The SIF applications, he notes, reveal a few new national players – Nonprofit Finance Fund (NFF) and the Corporation for Supportive Housing (CSH) – and a bunch of regional and local PFS supporters.
The emergence of NFF and CSH are interesting, Lester notes, because both are Community Development Financial Institutions (CDFI), outfits that finance community businesses. NFF actually received an extra $1.15 million from SIF to invest directly into PFS projects, and the organization received another $1.3 million for that purpose from the federal CDFI Fund.
Another organization you might see using its CDFI status to lend into PFS projects: the Alliance for Strong Families and Communities, which incidentally is where Lester used to work as public policy director.
Alliance CEO Susan Dreyfus told YSI in an interview last January that “we’re going to diversify the lending portfolio and do more with CDFI,” including “social enterprise development…in our sector.”
Niche Intermediaries on the Rise
Lester notes in his report something YSI touched on earlier this year. Groups with more direct expertise in youth services are now ready to lead, not just assist, on PFS projects.
Leading the way is the National Council for Crime and Delinquency (NCCD), a nonprofit that balances research projects with a portfolio of analytics, assessment and assistance to the child welfare and juvenile justice sector.
NCCD took an early interest in PFS work, partnering with Third Sector in December of 2013 on a couple California projects that get underway soon.
Among the other organizations that won SIF grants and are looking to establish themselves in the PFS world:
- Corporation for Supportive Housing: Focusing on supportive housing strategies to assist homeless youth and families
- Green and Healthy Homes Initiative: SIF has seeded it to get five asthma prevention projects off the ground
- Institute for Child Success: Early childhood programs
Too Much Front-end Focus?
Lester alludes to what YSI believes is a critical point in the PFS boom: The discussion on PFS needs to move past structure and towards deliverables.
Of the winning applications, Lester writes: “Measurable outcomes define the ‘success’ in pay-for-success. These outcomes have not yet been established.”

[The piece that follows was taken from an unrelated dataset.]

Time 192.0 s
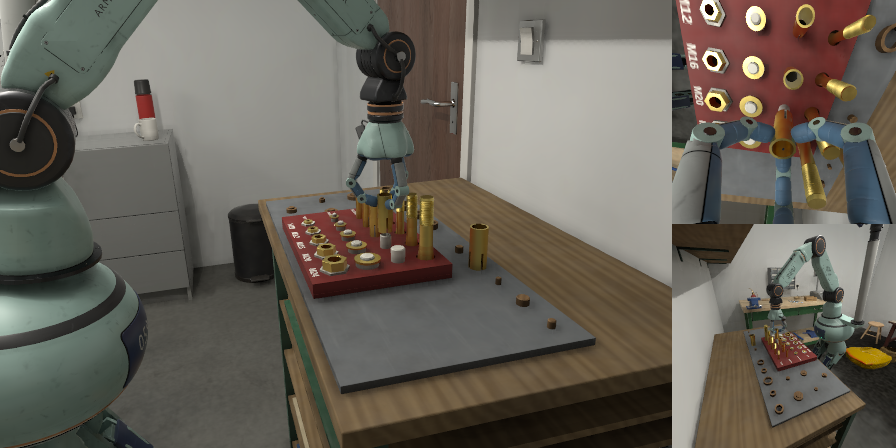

YSI agrees. We don’t think it’s an overstatement to say that the longevity of PFS as a strategy is pegged to the outcomes agreed to in the early slate of projects. Two key aspects of PFS benchmarking:
Clarity: Grey-area agreements could spell real doom for PFS. Imagine the local headlines involved if project funders fought with government agencies about whether or not the goals were met, maybe even suing them for money. That’s enough to scare away prudent investors from getting involved.
Perverse incentives: Headlines over a funding squabble would be ugly for PFS, but they’d be nothing compared to what would happen if service providers put the public in danger to achieve goals.
NCCD succinctly summarizes this real challenge in its application: “The financial incentives tied to PFS-funded interventions should not influence service providers to engage in any behaviors that might inadvertently harm their clients.”
The application gives two good examples. A child welfare PFS project aimed at reducing the reliance on foster care should not lead to any child being kept in an unhealthy home. A juvenile justice project aimed at reducing the use of incarceration cannot lead to “extremely high-risk individuals” being released into the community “simply to save money on jail space.”